In recent weeks, the Times ran two stories referencing the Qur’an that caught people’s attention. The first was an expose on ISIS and slavery, which initially ran with the headline “Koran encourages rape.” The second was its reporting on the discovery and dating of the Qur’an fragment at the university of Birmingham, which was entitled “Koran discovery could rewrite Islamic history.” Together, these two articles say a lot about a pattern of reporting about Islam that is prevalent in today’s media; driven by motives of profit, controversy is preferred over serious scholarship.

The first story, originally published in the New York Times under the equally controversial title “A Theology of Rape”, takes ISIS’ perverse interpretations of Islamic law at face value and attempts to find a basis for them in the Qur’an and classical legal tradition. Despite countless Muslim scholars condemning ISIS as un-Islamic (see here for example), little to no space in the article is given to rebutting their erroneous reading of the Qur’an.
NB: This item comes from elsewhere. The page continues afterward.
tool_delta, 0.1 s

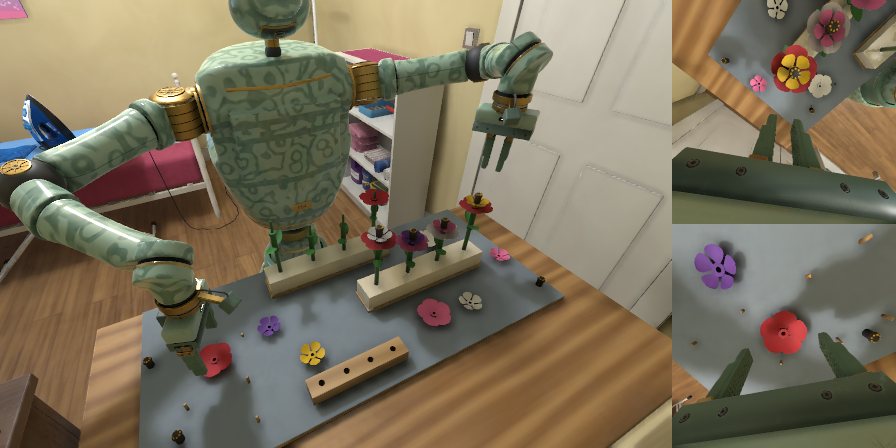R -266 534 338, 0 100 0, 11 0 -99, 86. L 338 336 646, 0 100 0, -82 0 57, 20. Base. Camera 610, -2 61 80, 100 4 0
The second story, this time originating in the Times itself, discusses the carbon dating of the Qur’an fragments recently discovered in the library of the University of Birmingham. Championing the views of revisionist historians such as Tom Holland, the article says that these fragments of the Qur’an might pre-date the Prophet Muhammad himself and ‘could rewrite the early history of Islam.’ Again, little space is given to more mainstream experts to voice their opinions.
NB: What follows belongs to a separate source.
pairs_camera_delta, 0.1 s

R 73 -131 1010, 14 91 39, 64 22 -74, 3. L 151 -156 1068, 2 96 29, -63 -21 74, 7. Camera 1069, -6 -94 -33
These are far from the only articles in the mainstream press to misrepresent Islam or to use sensationalist language but what sets them apart is their utter disregard for the most basic accuracy in their representation of the debate. For example, in the case of the Qur’an manuscripts, the carbon dating most likely reflects the age of the parchment and not the ink, which tells us nothing about when the text was actually written. In fact, as Professor Brown points out, far from rewriting early Islamic history, these parchments more likely confirm its broad strokes. So why does the Times run with such a melodramatic headline? And why do these stories spread so quickly across the web?

There is a very simple reason for this: clickbait. In his seminal, Manufacturing Consent, Noam Chomsky describes a number of “filters” that news must pass through before it reaches us, the audience. One filter is commerciality; media corporations are profit-making ventures. In various ways, they rely on reader/viewer traffic to make money. The fact that these two headlines are (a) dramatic and (b) tapping into the current antipathy towards Islam and Muslims guarantees they will attract readers (even Muslims who will click on these articles to see what they are saying).

This “free-market” dynamic drives the media’s coverage of not just Islam but international and domestic affairs; just look at the about-turn of Britain’s right-wing press when confronted with refugee children drowning and washing up on Europe’s shores. Is there any doubt they abandoned their anti-refugee rhetoric for a more sympathetic tone because criticising dead children is bad for sales?

To counter this phenomenon, it is essential that we educate ourselves and are able to provide thoughtful and articulate responses to these market-driven media attacks. Moreover, at a time when it is possible to start your own media outlet on the shoestring (remember that the Huffington Post started as a blog!), we must continue to develop our own independent media to compete with the corporate mainstream.